We started the day talking about the main difference between auto cycle and diesel cycle. Diesel cycle can keep on compressing until the gas ignites, allowing a constant pressure process. Also, it is more simpler and has more effectiveness compared to auto cycle since you can get more work per cycle. Diesel engines try to inject fuel at the very last second in order to achieve instantaneous ignition.
We learnt a new term, entropy, which is the amount of heat energy absorbed over the thermal energy. Also the second and third law of thermodynamics was introduced to us, which define that entropy can be created but not spontaneously destroyed, and it is the entropy (not energy) of a system that goes to zero as the absolute temperature goes to zero, respectively.

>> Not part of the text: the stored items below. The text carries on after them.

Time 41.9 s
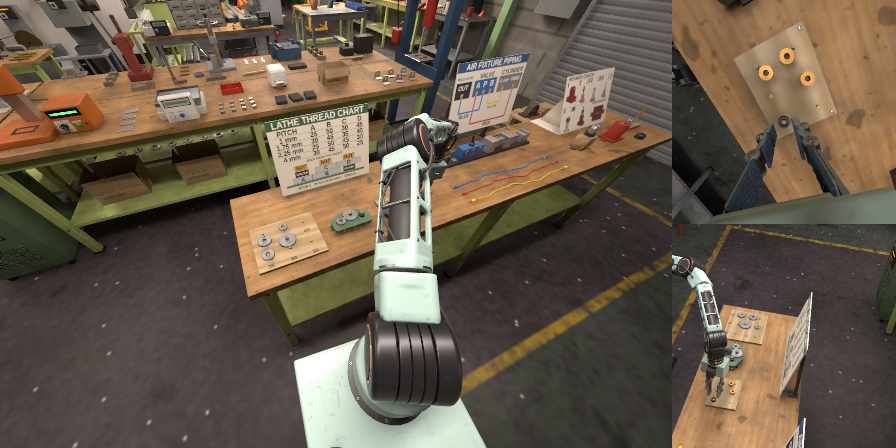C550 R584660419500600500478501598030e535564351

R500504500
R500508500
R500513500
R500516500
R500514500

We also worked on a stirling engine cycle, which is another real gas cycle. It is used to run very slow. Fast cycles are adiabacs, and slow cycles are isotherms, which are used to generate electricity. First we conduct a experiment in which the hot reservoir was located at the bottom of the apparatus while the cold reservoir was on the top side of the apparatus.
Here is a video that shows how the stirling engine works, when the bottom is hot and the top is cold. The revolutions per second increases as the temperature difference increases. In this case the fan rotates counterclockwise.
Then professor Mason, reverse the temperatures, by using ice to cold the bottom side, and add hot water to the top side of the apparatus. Causing the fan to rotate clockwise.
Here is a video of reversing the temperatures. We can see, when professor Mason tries to make the fan spin counterclockwise, the fan just goes clockwise.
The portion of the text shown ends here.